You may want to keep a daily diary of your activities and symptoms, so you can track how much activity is too much for you. This may help you avoid pushing too hard on the days you feel good, which can result in a "crash" where you feel much worse later.

Alternative medicine

Many alternative therapies have been promoted for chronic fatigue syndrome, but there's not much evidence that they work. Patients with chronic fatigue syndrome may be sensitive to medications, including herbal products and supplements. Treatments that are expensive or potentially harmful should be avoided.

Coping and support

The experience of chronic fatigue syndrome varies from person to person. Emotional support and counseling may help you and your loved ones deal with the uncertainties and restrictions of this disorder.

You may find it therapeutic to join a support group and meet other people with chronic fatigue syndrome. Support groups aren't for everyone, and you may find that a support group adds to your stress rather than relieves it. Experiment and use your own judgment to determine what's best for you.

Preparing for your appointment

If you have signs and symptoms of chronic fatigue syndrome, you're likely to start by seeing your family doctor or a general practitioner. It can be difficult to absorb all of the information provided during an appointment, so you might want to arrange for a friend or family member to accompany you. Having someone else hear the information can help you later in case there's something you missed or forgot.

What you can do

Before your appointment, you may want to write a list that includes:

  • Your signs and symptoms. Be thorough. While fatigue may be affecting you most, other symptoms — such as memory problems or headaches — also are important to share with your doctor.
  • Key personal information. Recent changes or major stressors in your life can play a very real role in your physical well-being.
  • Health information. List any other conditions for which you're being treated and the names of any medications, vitamins or supplements that you take regularly.
  • Questions to ask your doctor.

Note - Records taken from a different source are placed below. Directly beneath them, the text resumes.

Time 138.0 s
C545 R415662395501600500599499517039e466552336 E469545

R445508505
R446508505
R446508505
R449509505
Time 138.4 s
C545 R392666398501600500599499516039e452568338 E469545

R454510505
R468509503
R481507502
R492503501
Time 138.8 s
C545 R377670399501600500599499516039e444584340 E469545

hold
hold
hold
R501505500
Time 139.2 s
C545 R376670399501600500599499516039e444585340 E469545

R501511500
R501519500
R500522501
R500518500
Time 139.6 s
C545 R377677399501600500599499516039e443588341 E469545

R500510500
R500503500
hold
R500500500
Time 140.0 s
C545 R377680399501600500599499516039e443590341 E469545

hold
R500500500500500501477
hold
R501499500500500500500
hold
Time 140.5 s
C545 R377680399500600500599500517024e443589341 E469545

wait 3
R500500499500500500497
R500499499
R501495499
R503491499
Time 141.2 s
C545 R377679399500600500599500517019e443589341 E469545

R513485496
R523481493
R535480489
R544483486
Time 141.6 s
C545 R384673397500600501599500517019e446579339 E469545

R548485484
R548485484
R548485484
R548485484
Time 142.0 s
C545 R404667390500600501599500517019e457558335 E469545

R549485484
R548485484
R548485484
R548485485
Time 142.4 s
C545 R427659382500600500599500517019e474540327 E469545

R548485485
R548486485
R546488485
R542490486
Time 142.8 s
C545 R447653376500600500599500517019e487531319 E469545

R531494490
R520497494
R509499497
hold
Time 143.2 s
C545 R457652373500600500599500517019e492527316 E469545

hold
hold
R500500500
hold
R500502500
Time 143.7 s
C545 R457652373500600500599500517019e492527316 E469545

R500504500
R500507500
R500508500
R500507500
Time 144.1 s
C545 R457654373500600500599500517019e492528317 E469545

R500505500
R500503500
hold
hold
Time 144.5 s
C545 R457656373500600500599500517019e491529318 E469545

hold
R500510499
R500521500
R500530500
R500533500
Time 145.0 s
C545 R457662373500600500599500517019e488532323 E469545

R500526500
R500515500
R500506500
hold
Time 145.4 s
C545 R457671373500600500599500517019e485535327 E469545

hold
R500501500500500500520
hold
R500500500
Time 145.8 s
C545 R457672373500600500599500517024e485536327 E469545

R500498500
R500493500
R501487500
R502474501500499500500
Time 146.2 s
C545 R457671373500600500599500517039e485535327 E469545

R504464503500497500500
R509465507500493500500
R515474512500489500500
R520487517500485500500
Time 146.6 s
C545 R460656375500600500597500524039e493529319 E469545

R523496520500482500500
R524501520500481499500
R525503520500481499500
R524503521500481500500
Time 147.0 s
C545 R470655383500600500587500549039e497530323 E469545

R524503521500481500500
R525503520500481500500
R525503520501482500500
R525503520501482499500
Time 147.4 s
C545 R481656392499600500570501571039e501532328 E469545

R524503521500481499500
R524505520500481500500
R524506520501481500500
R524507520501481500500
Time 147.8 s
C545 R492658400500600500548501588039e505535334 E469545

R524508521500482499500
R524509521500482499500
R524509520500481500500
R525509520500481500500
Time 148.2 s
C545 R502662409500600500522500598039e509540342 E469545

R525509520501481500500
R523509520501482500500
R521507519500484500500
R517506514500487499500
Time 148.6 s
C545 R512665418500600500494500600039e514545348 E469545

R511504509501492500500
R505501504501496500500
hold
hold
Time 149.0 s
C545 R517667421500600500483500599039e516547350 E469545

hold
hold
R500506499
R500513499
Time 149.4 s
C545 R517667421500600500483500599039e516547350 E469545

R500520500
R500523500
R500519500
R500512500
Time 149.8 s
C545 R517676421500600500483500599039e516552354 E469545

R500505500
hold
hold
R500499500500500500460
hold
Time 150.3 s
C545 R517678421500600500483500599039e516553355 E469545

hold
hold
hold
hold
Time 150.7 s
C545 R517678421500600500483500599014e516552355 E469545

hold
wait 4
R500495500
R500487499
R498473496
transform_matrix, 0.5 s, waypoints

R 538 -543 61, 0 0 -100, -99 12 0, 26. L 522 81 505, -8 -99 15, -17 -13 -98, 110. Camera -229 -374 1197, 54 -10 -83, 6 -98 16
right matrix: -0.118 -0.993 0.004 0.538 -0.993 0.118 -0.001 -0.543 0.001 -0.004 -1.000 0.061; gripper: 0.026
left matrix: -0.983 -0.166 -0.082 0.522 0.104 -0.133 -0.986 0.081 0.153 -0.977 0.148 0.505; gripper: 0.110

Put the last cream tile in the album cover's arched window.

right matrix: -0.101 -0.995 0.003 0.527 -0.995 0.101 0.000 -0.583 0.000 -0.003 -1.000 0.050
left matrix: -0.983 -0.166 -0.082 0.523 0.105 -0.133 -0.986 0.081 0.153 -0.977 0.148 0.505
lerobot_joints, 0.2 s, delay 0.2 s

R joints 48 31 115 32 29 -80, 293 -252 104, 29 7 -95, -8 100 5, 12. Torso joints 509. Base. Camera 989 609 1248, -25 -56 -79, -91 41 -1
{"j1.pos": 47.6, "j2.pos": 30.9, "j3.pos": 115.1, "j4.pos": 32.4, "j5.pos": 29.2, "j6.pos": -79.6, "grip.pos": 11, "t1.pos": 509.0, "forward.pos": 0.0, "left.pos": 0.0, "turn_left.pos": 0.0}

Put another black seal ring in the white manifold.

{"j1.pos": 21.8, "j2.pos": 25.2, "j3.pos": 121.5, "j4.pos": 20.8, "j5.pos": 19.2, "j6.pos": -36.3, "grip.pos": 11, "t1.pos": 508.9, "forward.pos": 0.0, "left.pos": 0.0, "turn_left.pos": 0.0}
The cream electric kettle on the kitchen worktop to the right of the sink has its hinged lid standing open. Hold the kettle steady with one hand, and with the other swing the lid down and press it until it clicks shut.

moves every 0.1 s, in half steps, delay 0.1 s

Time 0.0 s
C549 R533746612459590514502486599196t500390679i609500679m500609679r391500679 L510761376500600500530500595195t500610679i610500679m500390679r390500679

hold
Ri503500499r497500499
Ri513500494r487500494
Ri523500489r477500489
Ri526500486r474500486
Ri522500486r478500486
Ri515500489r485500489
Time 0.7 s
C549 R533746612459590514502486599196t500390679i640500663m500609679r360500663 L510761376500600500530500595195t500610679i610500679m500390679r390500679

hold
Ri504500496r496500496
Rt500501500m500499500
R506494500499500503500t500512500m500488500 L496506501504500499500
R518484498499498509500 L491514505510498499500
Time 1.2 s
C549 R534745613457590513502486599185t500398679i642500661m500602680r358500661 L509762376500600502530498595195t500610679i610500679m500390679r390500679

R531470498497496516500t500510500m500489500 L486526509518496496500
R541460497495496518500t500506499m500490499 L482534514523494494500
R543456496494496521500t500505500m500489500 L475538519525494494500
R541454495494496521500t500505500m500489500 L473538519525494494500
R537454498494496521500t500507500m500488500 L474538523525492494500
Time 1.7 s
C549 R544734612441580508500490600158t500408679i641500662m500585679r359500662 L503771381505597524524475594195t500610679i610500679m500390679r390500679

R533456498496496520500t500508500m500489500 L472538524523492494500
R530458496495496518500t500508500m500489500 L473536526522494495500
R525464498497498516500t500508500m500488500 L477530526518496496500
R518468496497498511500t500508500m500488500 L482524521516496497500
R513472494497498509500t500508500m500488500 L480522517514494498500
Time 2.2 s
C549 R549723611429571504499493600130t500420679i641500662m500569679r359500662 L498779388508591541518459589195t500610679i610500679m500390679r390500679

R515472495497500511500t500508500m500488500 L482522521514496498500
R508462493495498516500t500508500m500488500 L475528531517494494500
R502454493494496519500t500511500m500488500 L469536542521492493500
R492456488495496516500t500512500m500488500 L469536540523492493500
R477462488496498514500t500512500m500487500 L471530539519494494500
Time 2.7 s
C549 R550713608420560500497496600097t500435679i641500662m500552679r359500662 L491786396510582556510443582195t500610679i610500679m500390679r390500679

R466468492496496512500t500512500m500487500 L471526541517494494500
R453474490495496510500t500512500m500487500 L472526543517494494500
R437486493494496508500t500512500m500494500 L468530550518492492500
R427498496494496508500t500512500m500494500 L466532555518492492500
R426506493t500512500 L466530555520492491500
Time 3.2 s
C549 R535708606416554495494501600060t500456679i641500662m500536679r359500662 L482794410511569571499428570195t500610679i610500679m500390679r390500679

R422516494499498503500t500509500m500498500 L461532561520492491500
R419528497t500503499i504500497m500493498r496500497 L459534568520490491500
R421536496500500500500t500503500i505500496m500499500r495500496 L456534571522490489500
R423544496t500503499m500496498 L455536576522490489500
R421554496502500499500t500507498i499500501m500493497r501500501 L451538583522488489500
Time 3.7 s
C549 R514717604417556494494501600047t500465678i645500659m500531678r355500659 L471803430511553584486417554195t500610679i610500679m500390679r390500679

Creating your list of questions in advance can help you make the most of your time with your doctor.

For chronic fatigue syndrome, some basic questions to ask your doctor include:

  • What are the possible causes of my symptoms or condition?
  • What tests do you recommend?
  • If these tests don't pinpoint the cause of my symptoms, what additional tests might I need?
  • On what basis would you make a diagnosis of chronic fatigue syndrome?
  • Are there any treatments or lifestyle changes that could help my symptoms now?
  • Do you have any printed materials I can take with me? What websites do you recommend?
  • What activity level should I aim for while we're seeking a diagnosis?
  • Do you recommend that I also see a mental health provider?

Don't hesitate to ask other questions during your appointment as they occur to you.

What to expect from your doctor

Your doctor is likely to ask you a number of questions, such as:

  • What are your symptoms and when did they begin?
  • Does anything make your symptoms better or worse?
  • Do you have problems with memory or concentration?
  • Are you having trouble sleeping?
  • How often do you feel depressed or anxious?
  • How much do your symptoms limit your ability to function? For example, have you ever had to miss school or work because of your symptoms?
  • What treatments have you tried so far for this condition? How have they worked?